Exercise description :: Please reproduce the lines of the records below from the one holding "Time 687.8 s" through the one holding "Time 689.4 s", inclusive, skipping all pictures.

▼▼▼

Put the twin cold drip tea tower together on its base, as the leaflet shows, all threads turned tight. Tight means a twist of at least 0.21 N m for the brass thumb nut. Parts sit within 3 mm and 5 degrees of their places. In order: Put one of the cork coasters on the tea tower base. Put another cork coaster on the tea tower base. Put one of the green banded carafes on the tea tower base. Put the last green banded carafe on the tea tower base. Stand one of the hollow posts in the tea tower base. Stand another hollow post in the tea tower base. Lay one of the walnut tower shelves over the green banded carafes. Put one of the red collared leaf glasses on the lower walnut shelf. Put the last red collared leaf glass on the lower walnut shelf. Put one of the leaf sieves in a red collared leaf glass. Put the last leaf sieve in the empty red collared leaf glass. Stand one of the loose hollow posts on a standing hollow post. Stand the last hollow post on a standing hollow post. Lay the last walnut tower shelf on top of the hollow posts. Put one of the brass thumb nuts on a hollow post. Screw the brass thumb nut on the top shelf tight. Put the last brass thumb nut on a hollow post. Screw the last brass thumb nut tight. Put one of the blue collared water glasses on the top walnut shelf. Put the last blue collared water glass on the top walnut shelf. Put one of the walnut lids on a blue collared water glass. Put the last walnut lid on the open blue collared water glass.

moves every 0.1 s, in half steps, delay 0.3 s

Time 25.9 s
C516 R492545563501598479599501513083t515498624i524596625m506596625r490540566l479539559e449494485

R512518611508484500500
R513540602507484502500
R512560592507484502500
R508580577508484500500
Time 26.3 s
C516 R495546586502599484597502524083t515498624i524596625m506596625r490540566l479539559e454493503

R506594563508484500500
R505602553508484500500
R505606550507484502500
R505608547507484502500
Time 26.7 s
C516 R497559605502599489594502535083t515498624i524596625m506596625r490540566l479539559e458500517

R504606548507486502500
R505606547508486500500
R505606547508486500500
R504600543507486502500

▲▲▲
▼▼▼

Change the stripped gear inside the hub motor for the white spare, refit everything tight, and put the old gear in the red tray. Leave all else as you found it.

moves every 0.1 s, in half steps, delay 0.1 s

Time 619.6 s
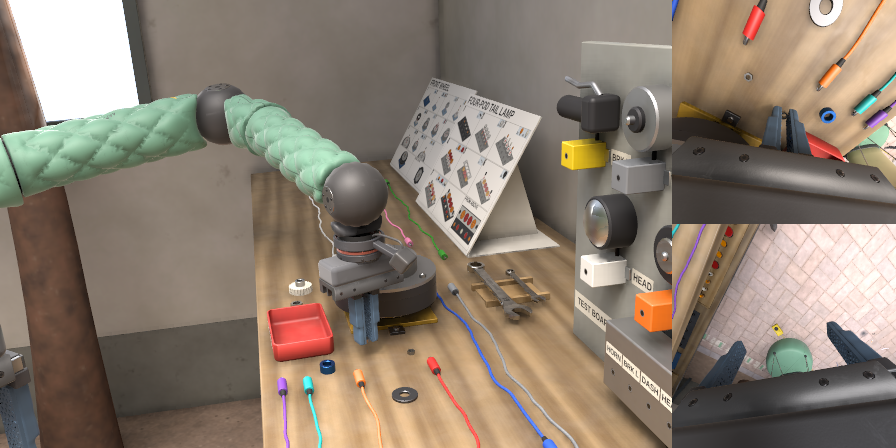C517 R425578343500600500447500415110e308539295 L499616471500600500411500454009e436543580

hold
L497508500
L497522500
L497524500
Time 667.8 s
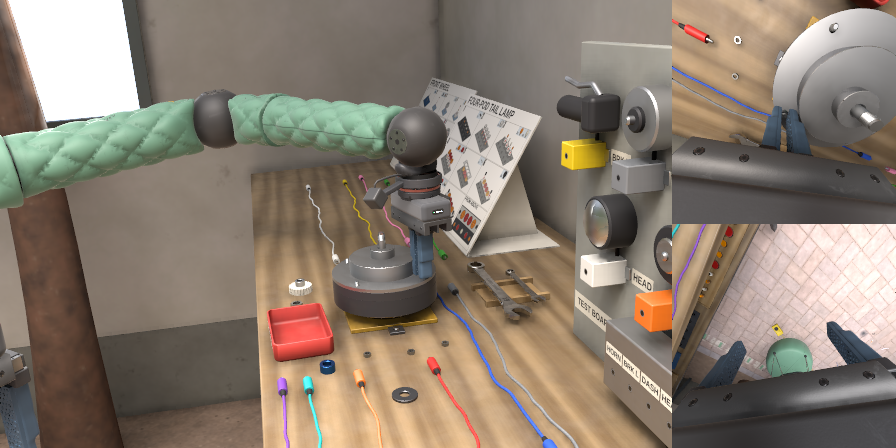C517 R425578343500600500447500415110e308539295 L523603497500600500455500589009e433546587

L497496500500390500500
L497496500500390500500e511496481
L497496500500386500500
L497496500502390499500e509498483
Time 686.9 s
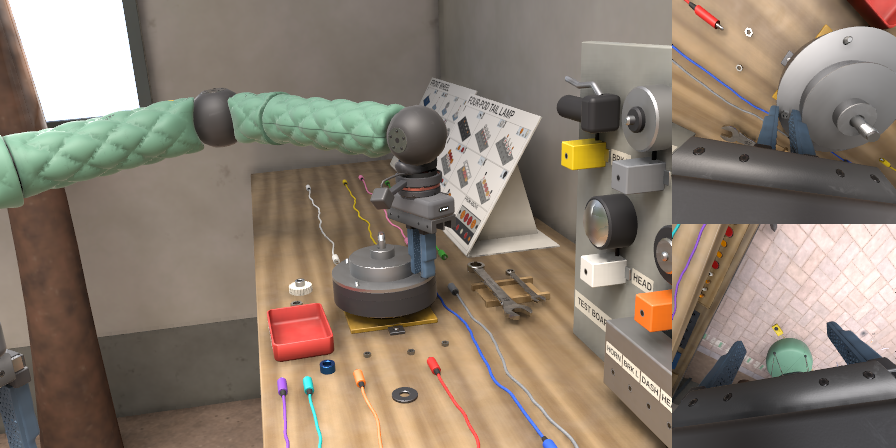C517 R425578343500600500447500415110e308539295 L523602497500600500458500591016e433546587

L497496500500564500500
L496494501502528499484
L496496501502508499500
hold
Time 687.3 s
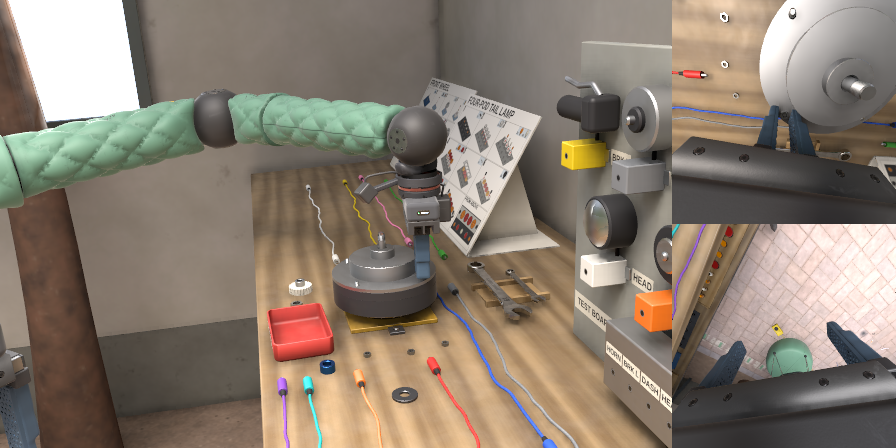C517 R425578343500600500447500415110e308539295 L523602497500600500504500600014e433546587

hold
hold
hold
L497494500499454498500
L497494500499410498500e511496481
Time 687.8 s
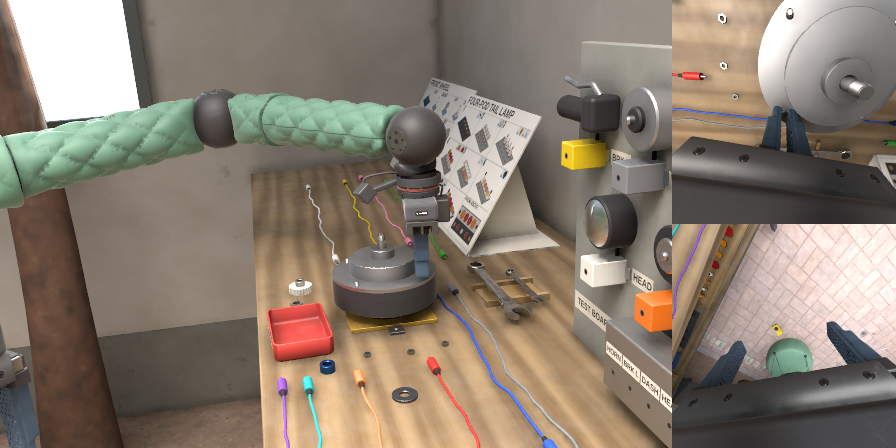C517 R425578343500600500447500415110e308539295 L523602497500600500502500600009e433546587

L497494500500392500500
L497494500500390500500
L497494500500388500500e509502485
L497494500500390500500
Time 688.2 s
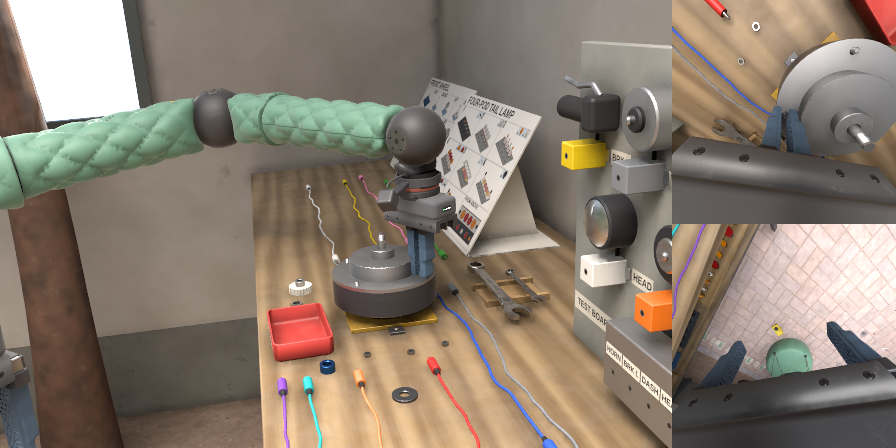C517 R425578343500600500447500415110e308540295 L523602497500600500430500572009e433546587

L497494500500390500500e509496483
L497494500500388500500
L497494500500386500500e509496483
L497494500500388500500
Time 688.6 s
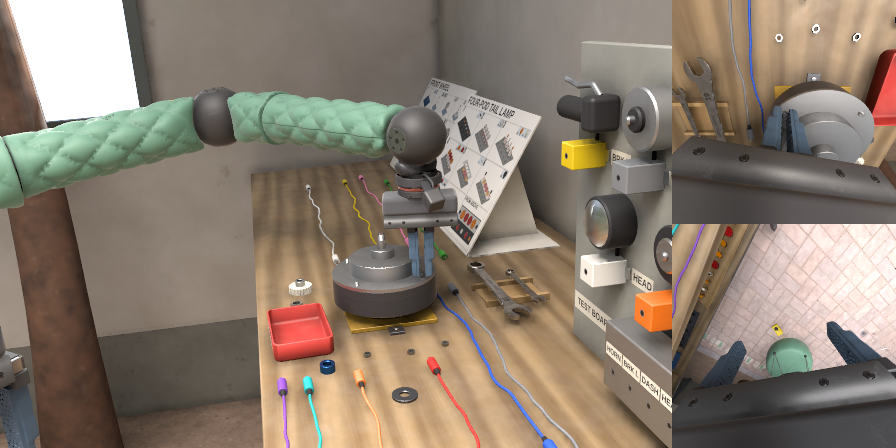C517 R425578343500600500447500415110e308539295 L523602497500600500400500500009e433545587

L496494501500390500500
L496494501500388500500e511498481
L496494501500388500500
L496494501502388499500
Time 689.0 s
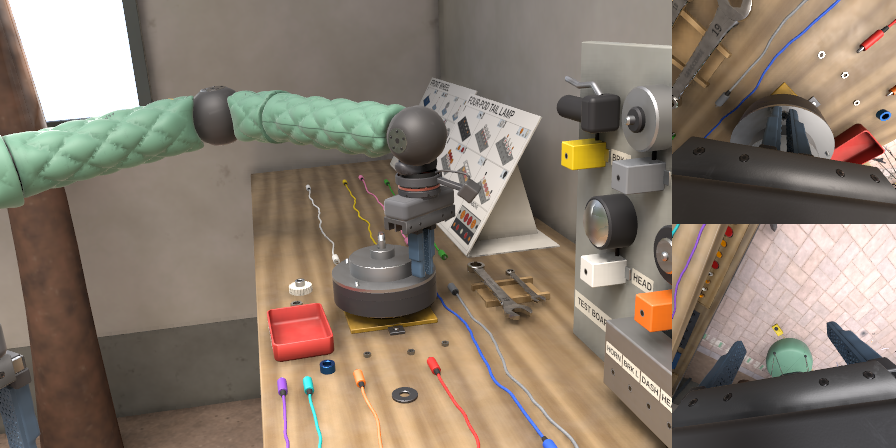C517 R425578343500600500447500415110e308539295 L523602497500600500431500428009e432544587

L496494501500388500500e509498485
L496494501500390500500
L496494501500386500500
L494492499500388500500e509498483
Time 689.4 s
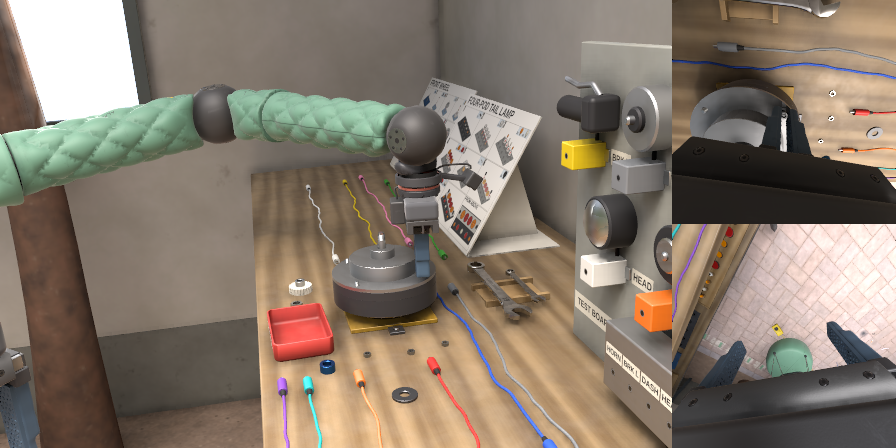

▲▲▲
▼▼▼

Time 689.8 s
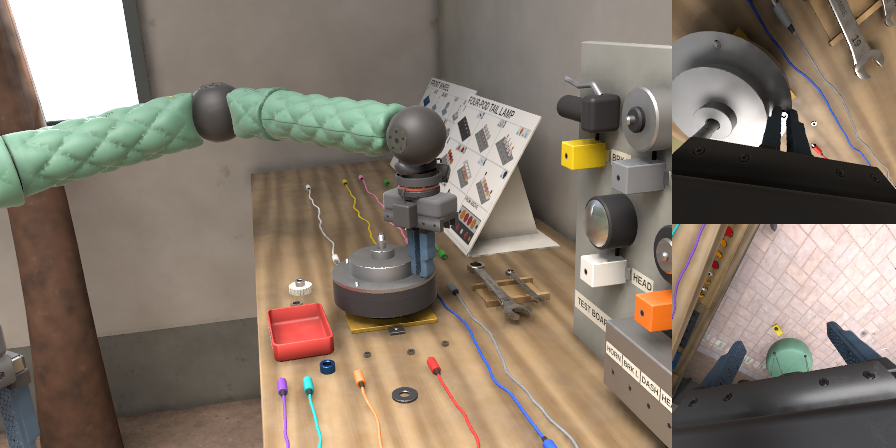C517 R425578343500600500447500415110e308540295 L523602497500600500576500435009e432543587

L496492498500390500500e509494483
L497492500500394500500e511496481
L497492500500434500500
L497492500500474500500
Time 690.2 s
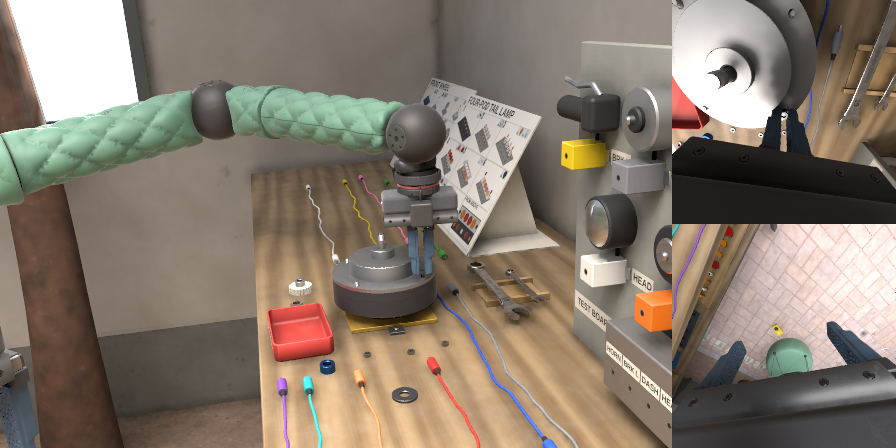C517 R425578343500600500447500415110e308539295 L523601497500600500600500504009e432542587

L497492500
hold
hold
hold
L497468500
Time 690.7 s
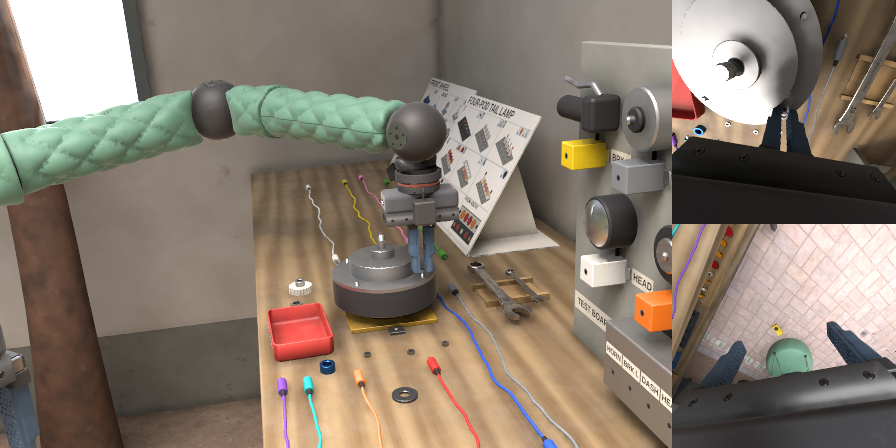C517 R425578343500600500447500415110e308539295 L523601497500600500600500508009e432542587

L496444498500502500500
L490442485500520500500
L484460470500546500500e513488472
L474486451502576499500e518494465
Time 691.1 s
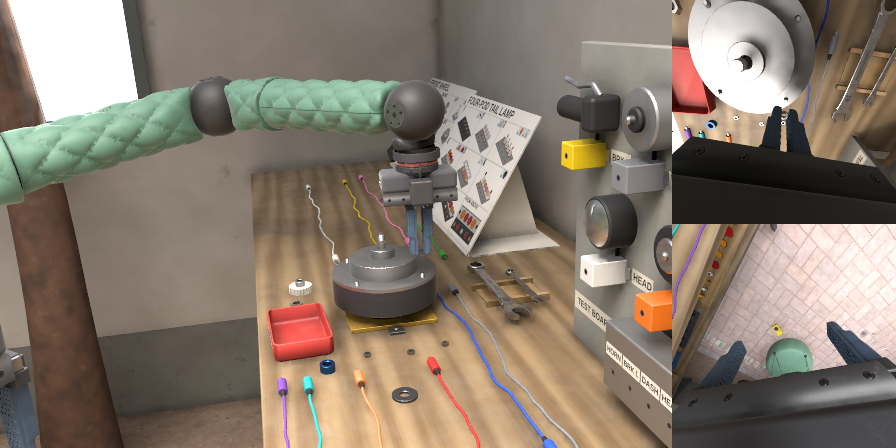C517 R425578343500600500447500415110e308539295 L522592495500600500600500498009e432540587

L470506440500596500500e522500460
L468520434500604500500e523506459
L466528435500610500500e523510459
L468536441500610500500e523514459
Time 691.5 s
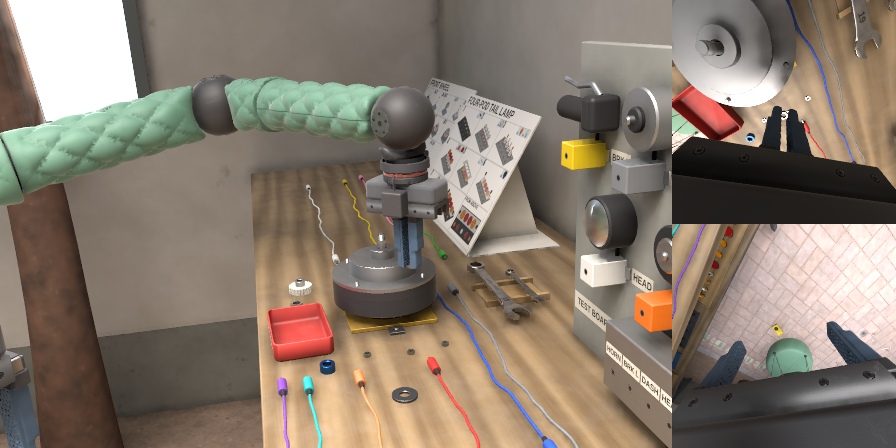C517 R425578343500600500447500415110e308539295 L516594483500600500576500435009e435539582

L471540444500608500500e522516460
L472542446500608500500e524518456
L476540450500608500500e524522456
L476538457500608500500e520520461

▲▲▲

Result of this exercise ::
Time 687.8 s
C517 R425578343500600500447500415110e308539295 L523602497500600500502500600009e433546587

L497494500500392500500
L497494500500390500500
L497494500500388500500e509502485
L497494500500390500500
Time 688.2 s
C517 R425578343500600500447500415110e308540295 L523602497500600500430500572009e433546587

L497494500500390500500e509496483
L497494500500388500500
L497494500500386500500e509496483
L497494500500388500500
Time 688.6 s
C517 R425578343500600500447500415110e308539295 L523602497500600500400500500009e433545587

L496494501500390500500
L496494501500388500500e511498481
L496494501500388500500
L496494501502388499500
Time 689.0 s
C517 R425578343500600500447500415110e308539295 L523602497500600500431500428009e432544587

L496494501500388500500e509498485
L496494501500390500500
L496494501500386500500
L494492499500388500500e509498483
Time 689.4 s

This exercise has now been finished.